Jesse Cornett is a resident of Lents, who was recently elected chairman of the Lents Neighborhood Association. Speaking for himself about the camp, Cornett said the actions by ODOT seem dispassionate, however necessary they may seem to be from a landowner’s perspective. But the larger issue of how the city addresses homelessness and camping still resonates.
“I truly have concerns about the homelessness in our neighborhood right now and the lack of interest from the City at large because it’s not visible to PBA members,” Cornett said. “On the same day the camp was originally dispersed, there was a large policy discussion going on about R2D2 being placed at X versus place Y. Meanwhile in Lents, 40 or so human beings were forced out of their place with nowhere to go.”
Mikaila Smith is the assistant director of Operation Nightwatch, which operates hospitality centers in Southeast Portland on Friday and Saturday nights. She knew Alvin and others from the camp from their visits. Alvin and two of his friends played The Three Wise men for the annual Christmas pageant, she said.
“He was a very nice guy always friendly, always with his dog,” she said. “He always appeared healthy up until that last week.”

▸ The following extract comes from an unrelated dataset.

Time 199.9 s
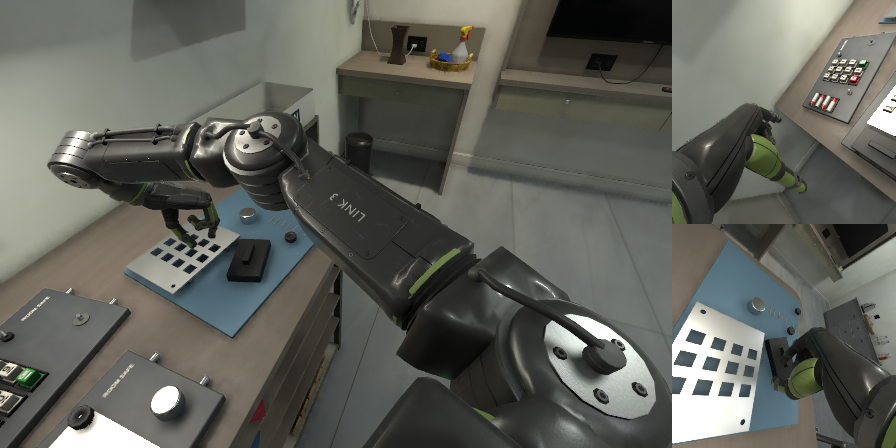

The people at the camp believe it was the stress of the sweep that hastened his death, Smith says, although she added that she was aware Alvin had some pre-existing health issues. She says she understand both sides of the argument, between the mess and problems at the camp and the need for people experiencing homelessness to have a place to be. But the lack of places for people to go means that the good and the bad get lumped together.
“There are those who cause trouble and those who are seriously trying to get on with their lives,” Smith says, no relation to Alvin. “Since there isn’t any place for these people to go, they get all cramped together, the good mixed with others, and it’s hard for those who are trying to better themselves to separate from the dysfunction.”
Since 2011, the Multnomah County Medical Examiner’s office has kept track of the number of people who die homeless — literally on the streets. In 2011, there were 47. In 2012, there were 56, more than one each week. These are only the figures that cross the medical examiner’s desk. When the tally is made for 2013, it will include Alvin Smith.
Could his death have been prevented?
“Yes — but it would have to have been a matter of bigger systemic changes,” Smith says. “Better health care, getting indoors long ago. These are all factors that build up over people’s lives that continue to be problems that need to be addressed.”
Goracke believes more could be done right now.
“ODOT took everything that helped protect him from the elements,” Goracke says. “Their actions made a vulnerable person a whole lot more vulnerable. It didn’t have to be that way, and it wouldn’t have been if they had given everyone at that camp more time to go.”